If the Idaho Legislature is misguided enough to pass HB242, it means, among other things, that there is no recourse for an Idaho citizen or group of citizens to address the inescapable (not possible) degradation of air quality, water quality, quality of life, value of land and other health issues and ‘nuisances’ caused by corporate pig factories. Government enforcement would be the sole remedy, and there are no laws to enforce.

Catch 22.

The National Resource Defense Council’s Hog Report for 1998 reports, "The increase in factory farming, inadequate pollution control technology and lax regulation have resulted in serious pollution problems around the country," and, "U.S. EPA data shows that groundwater in 17 states is impaired by feedlot manure, and that the U.S. Fish and Wildlife Service estimates 60,000 miles of streams in the U.S. are contaminated by manure runoff."

Pigs produce 2 to 5 times as much waste as humans. This means that the proposed Sawtooth Farms pig factory would produce the equivalent sewage of a town with a population somewhere between half a million and a million and a quarter people. Hog manure emits hydrogen sulfide, ammonia and methane, which generates an odor that is, to say the least, offensive and causes tension, depression, fatigue, headaches, dizziness and nausea in people unfortunate enough to breathe it.

The Associated Press reports that 19 people nationwide have died in accidents involving hydrogen sulfide releases from manure pits. And a large percentage of people working in industrial hog factories are affected by respiratory problems, including chronic bronchitis, occupational asthma, chronic sinusitis, and organic dust syndrome.
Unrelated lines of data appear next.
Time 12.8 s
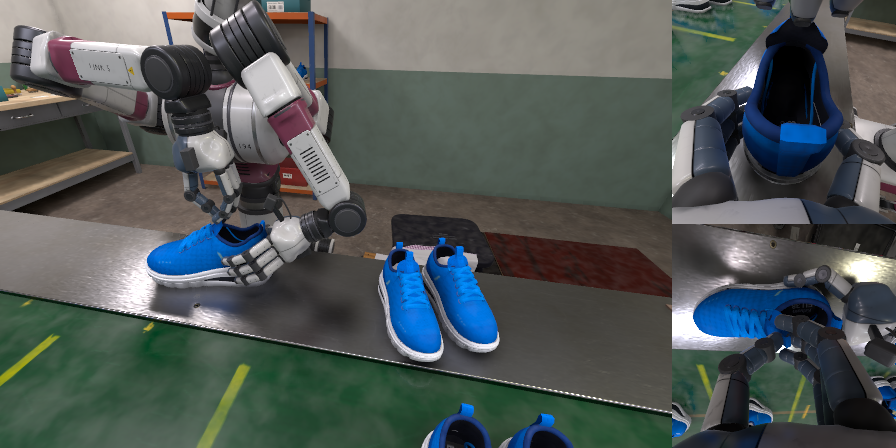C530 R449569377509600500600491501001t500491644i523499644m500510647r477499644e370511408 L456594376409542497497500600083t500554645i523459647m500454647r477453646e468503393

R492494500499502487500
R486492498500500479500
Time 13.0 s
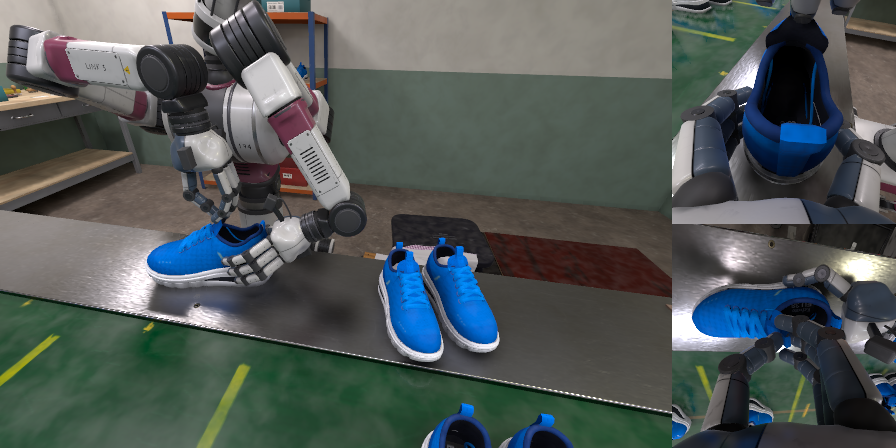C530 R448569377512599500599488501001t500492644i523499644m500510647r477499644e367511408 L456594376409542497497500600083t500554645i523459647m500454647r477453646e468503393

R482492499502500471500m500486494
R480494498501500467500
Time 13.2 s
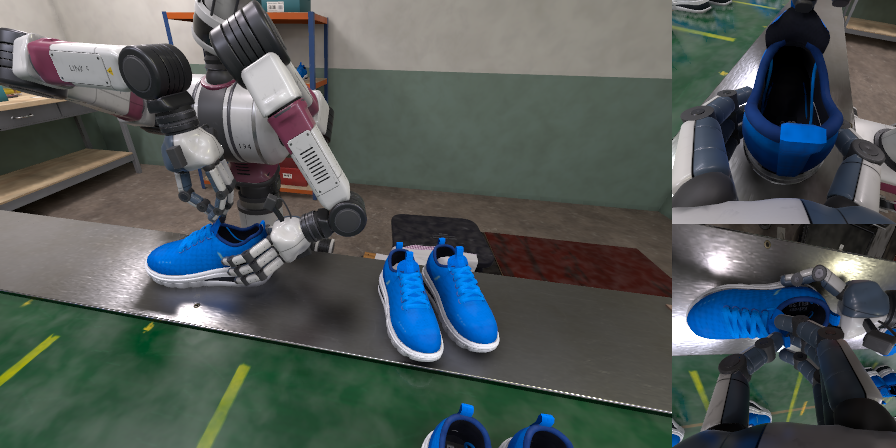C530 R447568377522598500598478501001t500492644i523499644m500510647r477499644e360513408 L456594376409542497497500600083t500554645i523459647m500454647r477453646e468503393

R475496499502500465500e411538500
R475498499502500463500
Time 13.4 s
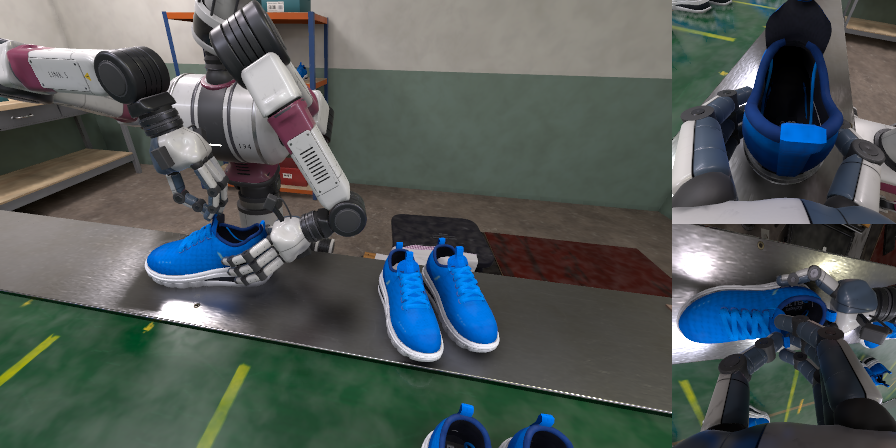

Hog manure contains dangerously high concentrations of bacteria, as well as excess nutrients and heavy metals from feed. The nutrients cause algal blooms in water bodies that consume the oxygen fish depend on. This leads to massive fish kills. Corporate hog factories feed their product specially formulated grain that includes trace elements of copper, zinc and magnesium. Small amounts of these heavy metals are passed into the manure and applied to the soil. The accumulation of heavy metals in the soil after enough years of hog manure permanently damages the land’s ability to support crops. There is no technology available that can remove heavy metals from soil, so corporate hog factories are the rural equivalent of the abandoned industrial lots of urban areas.

Idaho doesn’t need any more pork, either on the hoof or of the political kind. Idaho does not need corporate hog factories anywhere in the state. They are a disaster everywhere they have been allowed. They should not be allowed in Idaho.